Por cada ano que passa, é cada vez mais difícil de suportar o frio. Um frio húmido, que enche as janelas com gotas de água de transpiração e paredes cinzentas com pontos negros de bolor. Cada vez mais agasalhado, com polares vestidos e meias grossas para não gelar os pés, sendo que a única parte do corpo que está gelada é a ponta do nariz, em pingo, como um focinho molhado de um cão.
Lareira acesa, edredões e cobertores nos sofás e camas, controlando sempre a temperatura pela vapor de água que emana da respiração. Os meus putos acham piada, sempre a quererem fumar o frio que o vapor lhes dá e a tentarem desenhar figuras à medida que o fumo é expelido pela boca, como desenhos animados.
Quando olham pelas notícias da televisão, perguntam sempre quando é que vamos à Serra da Estrela ver a neve. Querem tocar no gelo, fazer bonecos de neve, rebolar e fazer “sku”. Eu tento adiar, dizendo que nesta altura é perigoso, que podemos ficar presos num nevão e que a viagem pode ser perigosa.
Faz-me lembrar as viagens pela altura da Páscoa à terra dos meus avós, serpenteadas de Seia à Torre, com encostas pintadas de pequenos bocados de neve como algodão, até chegar ao manto branco da Torre.

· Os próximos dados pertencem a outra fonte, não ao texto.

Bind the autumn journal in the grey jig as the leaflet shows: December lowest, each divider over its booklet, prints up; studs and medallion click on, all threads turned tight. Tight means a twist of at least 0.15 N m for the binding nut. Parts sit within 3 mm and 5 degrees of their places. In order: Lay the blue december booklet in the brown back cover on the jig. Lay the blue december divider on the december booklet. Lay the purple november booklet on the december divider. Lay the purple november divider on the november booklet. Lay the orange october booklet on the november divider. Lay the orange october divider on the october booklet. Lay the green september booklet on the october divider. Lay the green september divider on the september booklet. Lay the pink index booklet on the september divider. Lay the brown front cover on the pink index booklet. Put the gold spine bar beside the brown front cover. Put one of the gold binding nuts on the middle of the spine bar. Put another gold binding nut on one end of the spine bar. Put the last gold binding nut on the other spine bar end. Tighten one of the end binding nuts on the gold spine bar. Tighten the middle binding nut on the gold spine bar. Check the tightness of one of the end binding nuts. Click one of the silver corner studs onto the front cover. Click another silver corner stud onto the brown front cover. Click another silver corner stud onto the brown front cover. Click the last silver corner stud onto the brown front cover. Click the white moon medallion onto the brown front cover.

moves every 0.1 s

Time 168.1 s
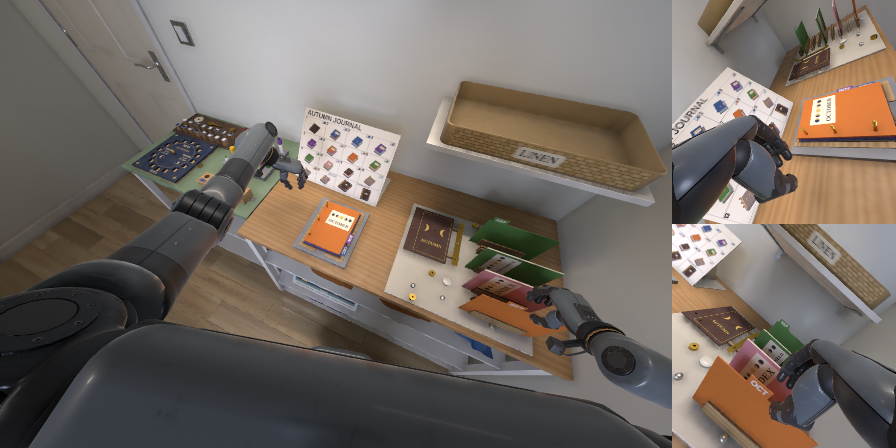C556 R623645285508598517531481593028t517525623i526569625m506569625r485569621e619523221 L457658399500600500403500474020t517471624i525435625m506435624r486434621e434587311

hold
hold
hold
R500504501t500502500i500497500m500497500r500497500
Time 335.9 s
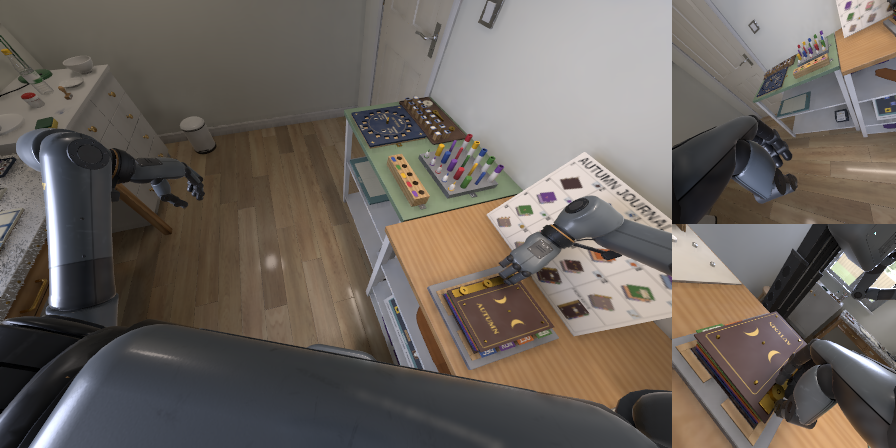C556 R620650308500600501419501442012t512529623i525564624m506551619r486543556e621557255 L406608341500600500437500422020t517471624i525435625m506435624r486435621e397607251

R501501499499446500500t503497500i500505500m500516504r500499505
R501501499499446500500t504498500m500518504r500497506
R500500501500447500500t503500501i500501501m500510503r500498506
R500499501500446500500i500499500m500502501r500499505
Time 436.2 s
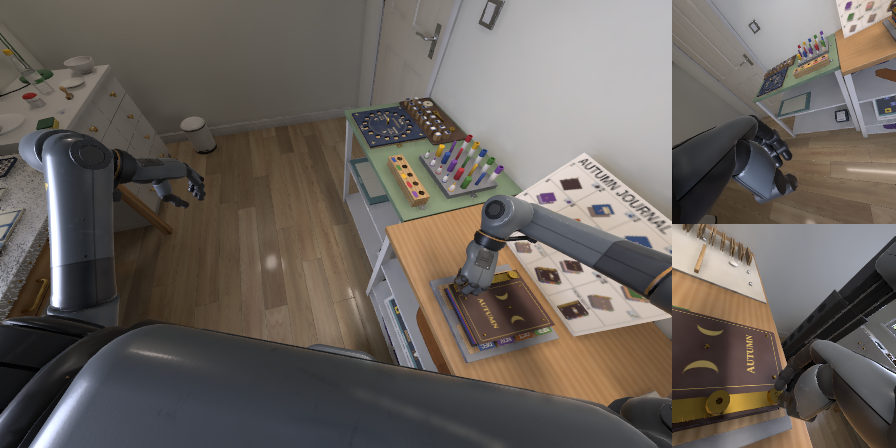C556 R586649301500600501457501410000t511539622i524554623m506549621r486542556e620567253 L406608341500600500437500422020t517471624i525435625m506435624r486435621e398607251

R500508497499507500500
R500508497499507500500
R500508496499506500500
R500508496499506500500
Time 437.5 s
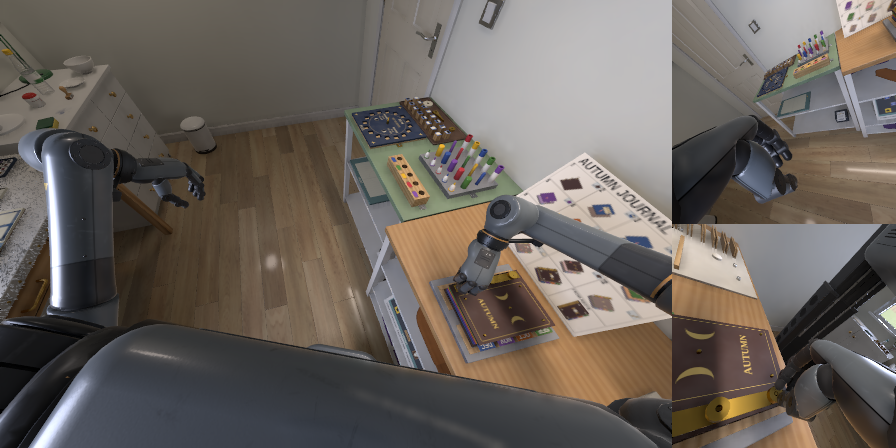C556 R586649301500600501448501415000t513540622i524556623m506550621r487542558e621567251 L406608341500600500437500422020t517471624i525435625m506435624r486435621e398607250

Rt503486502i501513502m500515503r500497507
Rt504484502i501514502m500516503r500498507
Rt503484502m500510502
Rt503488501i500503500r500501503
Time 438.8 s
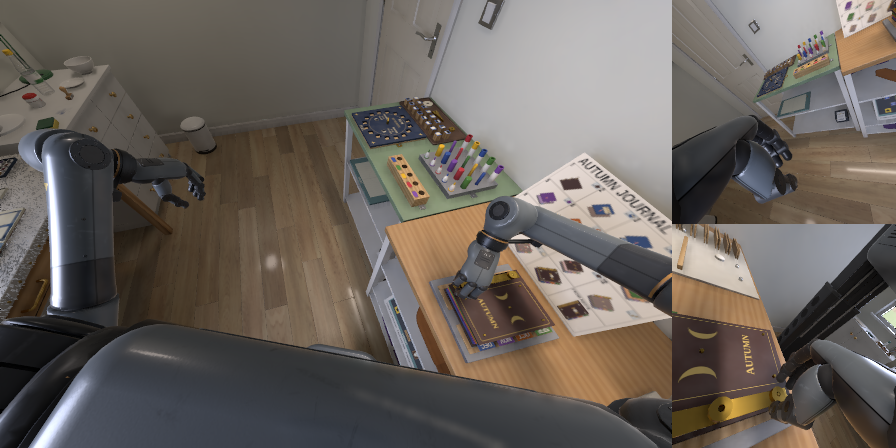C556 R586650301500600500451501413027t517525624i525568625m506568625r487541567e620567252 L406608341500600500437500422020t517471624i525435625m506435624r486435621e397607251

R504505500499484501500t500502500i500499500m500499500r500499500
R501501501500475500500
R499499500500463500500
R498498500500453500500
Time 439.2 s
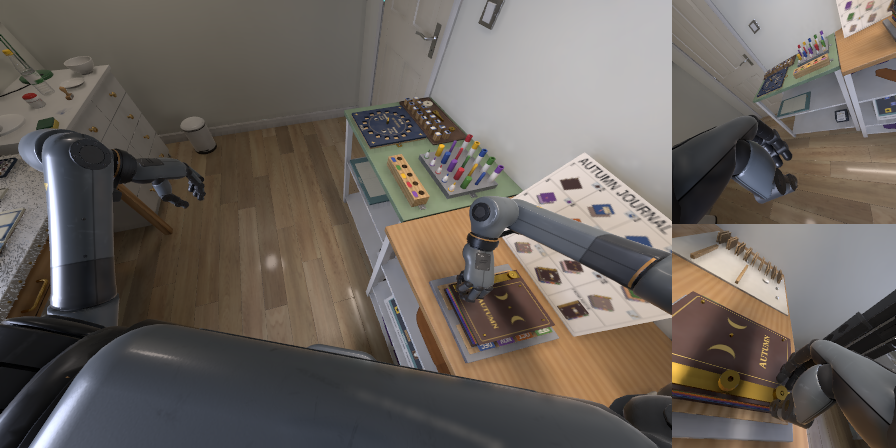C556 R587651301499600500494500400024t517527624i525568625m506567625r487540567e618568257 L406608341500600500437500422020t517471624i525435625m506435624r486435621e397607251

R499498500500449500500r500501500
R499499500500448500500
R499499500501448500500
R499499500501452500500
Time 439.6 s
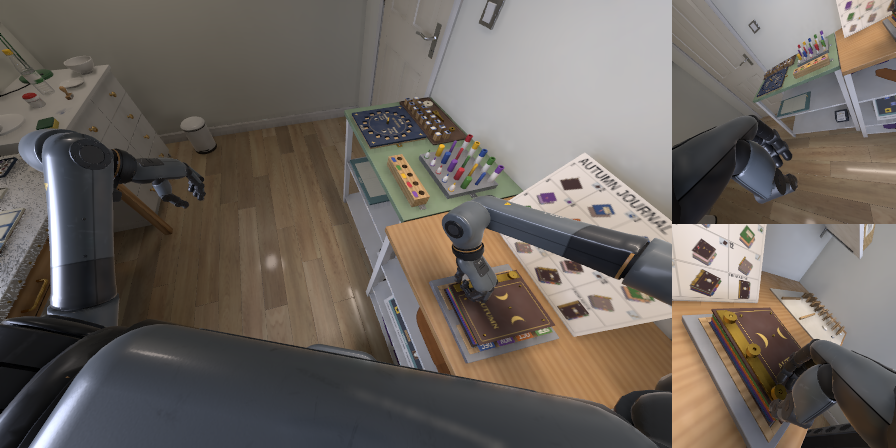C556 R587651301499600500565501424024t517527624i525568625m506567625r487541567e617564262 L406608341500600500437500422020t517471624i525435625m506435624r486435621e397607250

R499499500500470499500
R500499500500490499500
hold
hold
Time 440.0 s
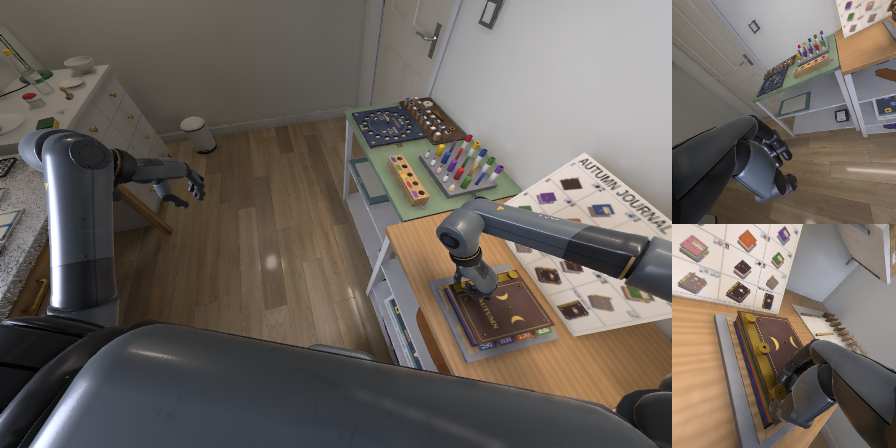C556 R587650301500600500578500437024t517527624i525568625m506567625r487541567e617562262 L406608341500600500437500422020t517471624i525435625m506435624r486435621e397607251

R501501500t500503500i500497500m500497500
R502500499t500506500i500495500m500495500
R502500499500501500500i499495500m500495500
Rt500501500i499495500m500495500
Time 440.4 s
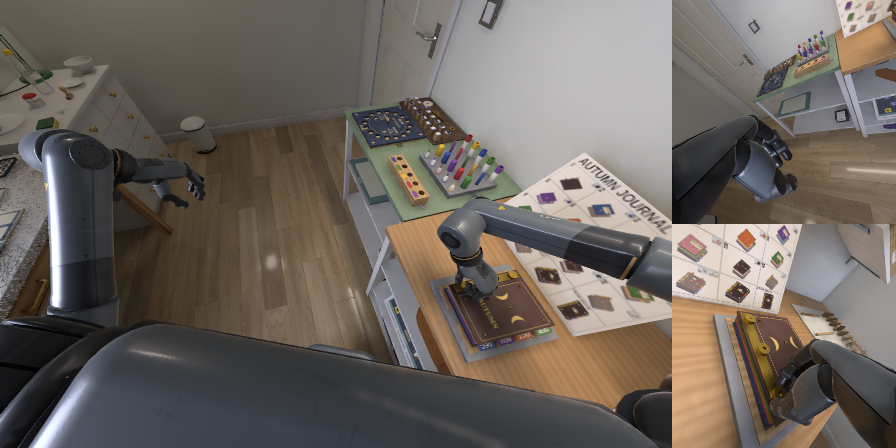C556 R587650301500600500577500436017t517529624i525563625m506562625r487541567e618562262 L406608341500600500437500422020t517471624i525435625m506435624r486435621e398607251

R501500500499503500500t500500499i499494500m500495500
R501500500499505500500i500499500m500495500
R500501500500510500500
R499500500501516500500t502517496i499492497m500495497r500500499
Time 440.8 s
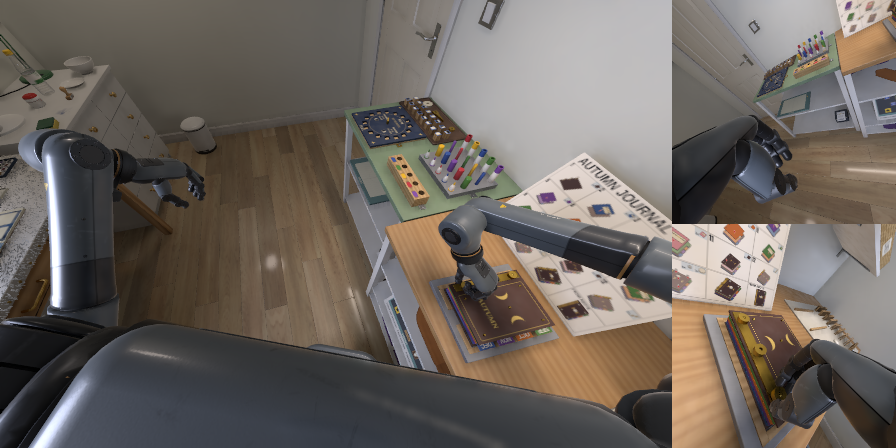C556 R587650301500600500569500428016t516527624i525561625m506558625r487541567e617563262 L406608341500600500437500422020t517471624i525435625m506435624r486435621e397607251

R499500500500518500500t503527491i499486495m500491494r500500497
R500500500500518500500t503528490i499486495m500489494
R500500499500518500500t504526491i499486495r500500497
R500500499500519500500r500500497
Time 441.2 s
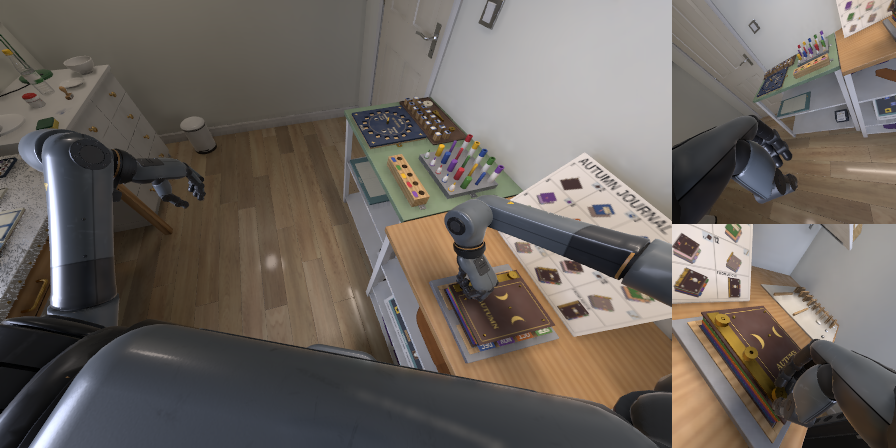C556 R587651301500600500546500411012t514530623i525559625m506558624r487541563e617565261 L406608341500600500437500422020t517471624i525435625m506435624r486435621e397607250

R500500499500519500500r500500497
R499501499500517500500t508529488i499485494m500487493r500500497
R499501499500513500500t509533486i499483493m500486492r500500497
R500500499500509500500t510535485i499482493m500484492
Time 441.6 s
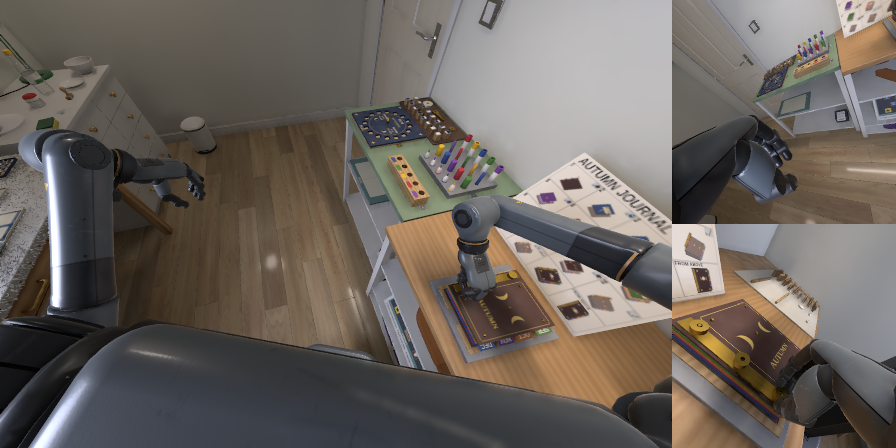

Tento descrever este cenário idílico aos miúdos, dizendo que já nevou no Cartaxo há 10 anos, mais propriamente no dia 29 de janeiro de 2006, num belo domingo. Que nevou na nossa casa, ficando o telhado e as terras brancas, o nosso saudoso cão Max, com o seu pelo preto tapado com flocos de neve e a não perceber o que que estava a acontecer. Dou por mim de pijama e robe cinzento na rua, a tirar fotografias e a sentir a neve da Serra da Estrela nas minhas mãos. E digo aos miúdos, é este ano que vamos à Serra, ver o topo do mundo.